Hydroxyproline-rich glycoprotein was a cell wall related protein playing an important role in cell wall modification and mandarin peel senescence [12]. Higher expression of genes encoding hydroxyproline-rich glycoprotein also contributed to the protection of Medicago truncatula against fungal infection [44]. In the present study, the expression level of HRGP was much lower in Pi treatment (Figure 5), indicating cell wall degradation and reduced defense ability in ‘shatangju’ mandarin fruit. Germin-like protein1 (GLP1) is another cell wall-associated protein involved in disease resistance [45]. Lower expression level of GLP1 was also observed in P. italicum-infected fruit (Figure 5), suggesting the inhibition of cell wall-mediated disease resistance in mandarin fruit. Another cell wall-modifying protein, expansin could also cause disassembly in the fruit cell wall network [20]. In the present study, P. italicum infection increased expansin-A16 expression level compared to control fruit (Figure 5). The increase of expansin expression level possibly resulted in the disassembly of the mandarin peel cell wall, which was beneficial for P. italicum infection. Altogether, we proposed that non-enzymatic degradation of cell wall enhanced by P. italicum infection might be attributed to the reduced resistance of ‘shatangju’ mandarin against P. italicum.

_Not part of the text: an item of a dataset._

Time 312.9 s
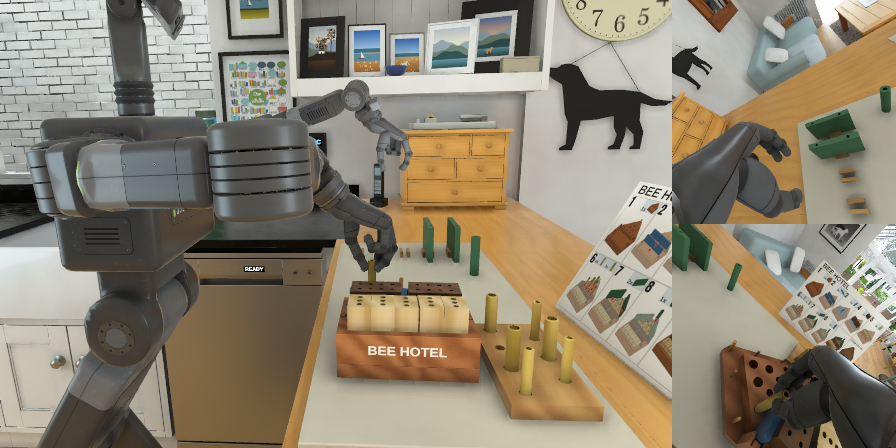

The modification in cell wall components is reported to be induced by the action of cell wall hydrolases [46]. For example, PME and PG are two important enzymes that are responsible for breaking pectic polymers. Pectin methylesterase results in the demethylated pectins that can be degraded by polygalacturonase [13]. It was also observed that accumulation of cell wall-degrading enzymes in plant could be induced by pathogen invasion [29]. In this study, PG and PME activities were found higher in infected fruits (Figure 4), resulting in the rotting of citrus fruits. These results are accordance with the observations of Shi et al. [11], who also reported that TS-g-SA could control rotting of grapefruits through the suppression of PG and PME activities. Altogether, the higher activities of PME and PG accelerated the cell wall degradation process in P. italicum-treated fruit. It is noteworthy that the P. italicum-treated fruit showed sharp declines in the activities of cell wall-degrading-related enzymes (PG and PME) during the late stages of storage (Figure 4). We postulated that this general loss of cell wall related-enzyme activities in the infected fruit reflected cell wall disruption or dysfunction, which were significantly accelerated by fungi infection. Together with the increased activities of PG and PME, higher expression levels of XTH genes were also observed in Pi-treated fruit (Figure 5). Considering the important contribution of XTH to cell wall degradation [12], it was postulated that the induction of XTHs expression by P. italicum might be related to cell wall degradation of the mandarin peel. Therefore, we proposed that the enhanced enzymatic degradation of cell wall might contribute to the successful infection of P. italicum on ‘shatangju’ mandarin. In accordance with our results, citrus fruit treated with Colletotrichum gloeosporioides also showed enhancement of enzymatic cell wall degradation [29]. In all, we concluded that enzymatic degradation of cell wall was also enhanced by P. italicum infection, which might contribute to the successful infection of P. italicum on ‘shatangju’ mandarin fruit.

5. Conclusions

As shown in Figure 6, the findings in this study indicated that P. italicum infected ‘shatangju’ mandarin cultivar through modulating cell wall structure. Cell wall degradation might be attributed to higher accumulation of ROS production caused by inhibited antioxidant activity and lower AsA accumulation in ‘shatangju’ mandarin. Higher expression of expansin together with lower expression of GLP1 also contributed to the non-enzymatic degradation of cell wall of ‘shatangju’ mandarin peel. Additionally, enhancement of enzymatic degradation of ‘shatangju’ mandarin cell wall was observed after P. italicum infection. These results provide a new basis for the study of the interaction between P. italicum and citrus fruit and potential target to control disease and extend the shelf life of ‘shatangju’ mandarin fruit.